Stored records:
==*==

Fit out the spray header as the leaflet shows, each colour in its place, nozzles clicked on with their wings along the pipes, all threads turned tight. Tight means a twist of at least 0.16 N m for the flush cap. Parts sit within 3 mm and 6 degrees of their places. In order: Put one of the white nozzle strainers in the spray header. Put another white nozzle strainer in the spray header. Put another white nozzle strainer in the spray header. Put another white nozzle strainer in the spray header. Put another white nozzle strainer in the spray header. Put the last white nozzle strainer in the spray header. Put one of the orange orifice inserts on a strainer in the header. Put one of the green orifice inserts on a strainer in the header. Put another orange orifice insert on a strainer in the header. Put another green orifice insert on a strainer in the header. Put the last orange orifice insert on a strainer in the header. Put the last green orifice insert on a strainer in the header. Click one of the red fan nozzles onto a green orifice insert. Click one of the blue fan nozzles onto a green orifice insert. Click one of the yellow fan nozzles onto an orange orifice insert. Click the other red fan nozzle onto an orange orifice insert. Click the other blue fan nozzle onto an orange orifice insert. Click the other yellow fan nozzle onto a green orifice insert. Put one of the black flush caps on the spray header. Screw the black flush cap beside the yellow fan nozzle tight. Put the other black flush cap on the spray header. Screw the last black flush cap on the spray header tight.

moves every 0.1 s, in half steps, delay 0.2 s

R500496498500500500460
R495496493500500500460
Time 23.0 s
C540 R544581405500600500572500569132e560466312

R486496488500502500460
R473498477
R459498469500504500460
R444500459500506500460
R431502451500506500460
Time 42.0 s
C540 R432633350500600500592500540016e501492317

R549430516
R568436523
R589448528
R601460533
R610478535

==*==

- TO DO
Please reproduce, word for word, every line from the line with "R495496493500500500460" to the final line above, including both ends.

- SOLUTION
R495496493500500500460
Time 23.0 s
C540 R544581405500600500572500569132e560466312

R486496488500502500460
R473498477
R459498469500504500460
R444500459500506500460
R431502451500506500460
Time 42.0 s
C540 R432633350500600500592500540016e501492317

R549430516
R568436523
R589448528
R601460533
R610478535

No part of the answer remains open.